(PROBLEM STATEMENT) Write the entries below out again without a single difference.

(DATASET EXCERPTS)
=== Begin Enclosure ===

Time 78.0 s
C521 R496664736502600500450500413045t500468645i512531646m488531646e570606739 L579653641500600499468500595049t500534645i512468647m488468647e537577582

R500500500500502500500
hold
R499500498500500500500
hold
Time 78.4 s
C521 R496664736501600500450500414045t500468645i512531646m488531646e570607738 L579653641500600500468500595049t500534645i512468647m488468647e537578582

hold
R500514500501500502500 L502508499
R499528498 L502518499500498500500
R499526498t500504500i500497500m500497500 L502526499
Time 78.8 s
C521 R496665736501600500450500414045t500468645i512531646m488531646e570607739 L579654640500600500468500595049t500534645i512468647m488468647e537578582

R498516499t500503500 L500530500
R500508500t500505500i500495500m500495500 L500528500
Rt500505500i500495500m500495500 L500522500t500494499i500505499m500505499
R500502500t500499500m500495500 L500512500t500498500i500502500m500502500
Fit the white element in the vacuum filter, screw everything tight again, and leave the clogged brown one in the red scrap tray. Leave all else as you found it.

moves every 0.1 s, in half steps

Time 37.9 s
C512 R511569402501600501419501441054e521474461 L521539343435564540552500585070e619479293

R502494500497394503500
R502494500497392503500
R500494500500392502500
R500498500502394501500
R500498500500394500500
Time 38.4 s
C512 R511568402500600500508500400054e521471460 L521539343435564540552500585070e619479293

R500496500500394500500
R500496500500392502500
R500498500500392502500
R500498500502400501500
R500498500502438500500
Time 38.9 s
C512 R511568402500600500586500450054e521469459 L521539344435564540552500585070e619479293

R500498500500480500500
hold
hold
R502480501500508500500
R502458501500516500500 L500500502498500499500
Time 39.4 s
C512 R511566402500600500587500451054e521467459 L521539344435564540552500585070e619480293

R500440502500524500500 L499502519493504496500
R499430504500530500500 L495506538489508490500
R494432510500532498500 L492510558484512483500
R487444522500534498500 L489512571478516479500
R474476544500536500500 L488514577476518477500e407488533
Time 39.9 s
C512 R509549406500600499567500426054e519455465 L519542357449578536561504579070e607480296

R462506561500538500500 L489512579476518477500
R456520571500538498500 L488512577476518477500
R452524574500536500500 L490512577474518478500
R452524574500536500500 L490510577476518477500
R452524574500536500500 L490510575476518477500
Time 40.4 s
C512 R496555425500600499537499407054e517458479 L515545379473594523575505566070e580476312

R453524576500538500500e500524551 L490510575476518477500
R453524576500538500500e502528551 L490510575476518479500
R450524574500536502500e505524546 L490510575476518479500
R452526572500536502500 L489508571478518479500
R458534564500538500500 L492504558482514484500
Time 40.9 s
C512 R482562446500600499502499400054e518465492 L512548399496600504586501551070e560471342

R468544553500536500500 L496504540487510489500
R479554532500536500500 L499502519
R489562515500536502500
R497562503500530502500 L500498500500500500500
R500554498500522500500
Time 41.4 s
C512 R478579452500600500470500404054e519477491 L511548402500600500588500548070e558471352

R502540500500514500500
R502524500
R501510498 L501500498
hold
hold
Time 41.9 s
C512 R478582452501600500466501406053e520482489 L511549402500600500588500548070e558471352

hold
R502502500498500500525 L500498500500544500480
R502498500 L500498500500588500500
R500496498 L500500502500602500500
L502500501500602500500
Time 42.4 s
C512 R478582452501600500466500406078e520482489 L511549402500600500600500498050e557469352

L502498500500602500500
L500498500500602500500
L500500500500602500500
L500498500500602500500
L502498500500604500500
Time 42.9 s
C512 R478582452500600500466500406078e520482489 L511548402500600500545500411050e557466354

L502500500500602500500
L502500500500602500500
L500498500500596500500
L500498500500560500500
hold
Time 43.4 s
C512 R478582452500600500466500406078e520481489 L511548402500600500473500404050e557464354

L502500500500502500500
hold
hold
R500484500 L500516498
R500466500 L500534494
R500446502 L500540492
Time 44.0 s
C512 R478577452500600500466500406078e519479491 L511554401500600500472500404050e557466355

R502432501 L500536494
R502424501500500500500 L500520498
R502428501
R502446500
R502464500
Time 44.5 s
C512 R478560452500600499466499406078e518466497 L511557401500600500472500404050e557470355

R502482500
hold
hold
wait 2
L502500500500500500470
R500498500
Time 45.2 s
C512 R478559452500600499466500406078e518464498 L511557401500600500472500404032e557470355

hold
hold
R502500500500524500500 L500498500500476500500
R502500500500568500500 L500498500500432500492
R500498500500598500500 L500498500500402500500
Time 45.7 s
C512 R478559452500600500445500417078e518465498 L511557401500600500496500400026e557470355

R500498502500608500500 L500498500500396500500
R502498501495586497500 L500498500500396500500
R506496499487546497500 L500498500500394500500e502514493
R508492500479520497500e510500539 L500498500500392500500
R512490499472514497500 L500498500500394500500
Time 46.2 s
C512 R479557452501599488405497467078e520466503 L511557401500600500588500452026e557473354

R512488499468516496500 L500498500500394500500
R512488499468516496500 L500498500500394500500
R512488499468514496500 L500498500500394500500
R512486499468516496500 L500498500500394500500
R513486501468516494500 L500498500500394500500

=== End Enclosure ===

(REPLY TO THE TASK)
Time 78.0 s
C521 R496664736502600500450500413045t500468645i512531646m488531646e570606739 L579653641500600499468500595049t500534645i512468647m488468647e537577582

R500500500500502500500
hold
R499500498500500500500
hold
Time 78.4 s
C521 R496664736501600500450500414045t500468645i512531646m488531646e570607738 L579653641500600500468500595049t500534645i512468647m488468647e537578582

hold
R500514500501500502500 L502508499
R499528498 L502518499500498500500
R499526498t500504500i500497500m500497500 L502526499
Time 78.8 s
C521 R496665736501600500450500414045t500468645i512531646m488531646e570607739 L579654640500600500468500595049t500534645i512468647m488468647e537578582

R498516499t500503500 L500530500
R500508500t500505500i500495500m500495500 L500528500
Rt500505500i500495500m500495500 L500522500t500494499i500505499m500505499
R500502500t500499500m500495500 L500512500t500498500i500502500m500502500
Fit the white element in the vacuum filter, screw everything tight again, and leave the clogged brown one in the red scrap tray. Leave all else as you found it.

moves every 0.1 s, in half steps

Time 37.9 s
C512 R511569402501600501419501441054e521474461 L521539343435564540552500585070e619479293

R502494500497394503500
R502494500497392503500
R500494500500392502500
R500498500502394501500
R500498500500394500500
Time 38.4 s
C512 R511568402500600500508500400054e521471460 L521539343435564540552500585070e619479293

R500496500500394500500
R500496500500392502500
R500498500500392502500
R500498500502400501500
R500498500502438500500
Time 38.9 s
C512 R511568402500600500586500450054e521469459 L521539344435564540552500585070e619479293

R500498500500480500500
hold
hold
R502480501500508500500
R502458501500516500500 L500500502498500499500
Time 39.4 s
C512 R511566402500600500587500451054e521467459 L521539344435564540552500585070e619480293

R500440502500524500500 L499502519493504496500
R499430504500530500500 L495506538489508490500
R494432510500532498500 L492510558484512483500
R487444522500534498500 L489512571478516479500
R474476544500536500500 L488514577476518477500e407488533
Time 39.9 s
C512 R509549406500600499567500426054e519455465 L519542357449578536561504579070e607480296

R462506561500538500500 L489512579476518477500
R456520571500538498500 L488512577476518477500
R452524574500536500500 L490512577474518478500
R452524574500536500500 L490510577476518477500
R452524574500536500500 L490510575476518477500
Time 40.4 s
C512 R496555425500600499537499407054e517458479 L515545379473594523575505566070e580476312

R453524576500538500500e500524551 L490510575476518477500
R453524576500538500500e502528551 L490510575476518479500
R450524574500536502500e505524546 L490510575476518479500
R452526572500536502500 L489508571478518479500
R458534564500538500500 L492504558482514484500
Time 40.9 s
C512 R482562446500600499502499400054e518465492 L512548399496600504586501551070e560471342

R468544553500536500500 L496504540487510489500
R479554532500536500500 L499502519
R489562515500536502500
R497562503500530502500 L500498500500500500500
R500554498500522500500
Time 41.4 s
C512 R478579452500600500470500404054e519477491 L511548402500600500588500548070e558471352

R502540500500514500500
R502524500
R501510498 L501500498
hold
hold
Time 41.9 s
C512 R478582452501600500466501406053e520482489 L511549402500600500588500548070e558471352

hold
R502502500498500500525 L500498500500544500480
R502498500 L500498500500588500500
R500496498 L500500502500602500500
L502500501500602500500
Time 42.4 s
C512 R478582452501600500466500406078e520482489 L511549402500600500600500498050e557469352

L502498500500602500500
L500498500500602500500
L500500500500602500500
L500498500500602500500
L502498500500604500500
Time 42.9 s
C512 R478582452500600500466500406078e520482489 L511548402500600500545500411050e557466354

L502500500500602500500
L502500500500602500500
L500498500500596500500
L500498500500560500500
hold
Time 43.4 s
C512 R478582452500600500466500406078e520481489 L511548402500600500473500404050e557464354

L502500500500502500500
hold
hold
R500484500 L500516498
R500466500 L500534494
R500446502 L500540492
Time 44.0 s
C512 R478577452500600500466500406078e519479491 L511554401500600500472500404050e557466355

R502432501 L500536494
R502424501500500500500 L500520498
R502428501
R502446500
R502464500
Time 44.5 s
C512 R478560452500600499466499406078e518466497 L511557401500600500472500404050e557470355

R502482500
hold
hold
wait 2
L502500500500500500470
R500498500
Time 45.2 s
C512 R478559452500600499466500406078e518464498 L511557401500600500472500404032e557470355

hold
hold
R502500500500524500500 L500498500500476500500
R502500500500568500500 L500498500500432500492
R500498500500598500500 L500498500500402500500
Time 45.7 s
C512 R478559452500600500445500417078e518465498 L511557401500600500496500400026e557470355

R500498502500608500500 L500498500500396500500
R502498501495586497500 L500498500500396500500
R506496499487546497500 L500498500500394500500e502514493
R508492500479520497500e510500539 L500498500500392500500
R512490499472514497500 L500498500500394500500
Time 46.2 s
C512 R479557452501599488405497467078e520466503 L511557401500600500588500452026e557473354

R512488499468516496500 L500498500500394500500
R512488499468516496500 L500498500500394500500
R512488499468514496500 L500498500500394500500
R512486499468516496500 L500498500500394500500
R513486501468516494500 L500498500500394500500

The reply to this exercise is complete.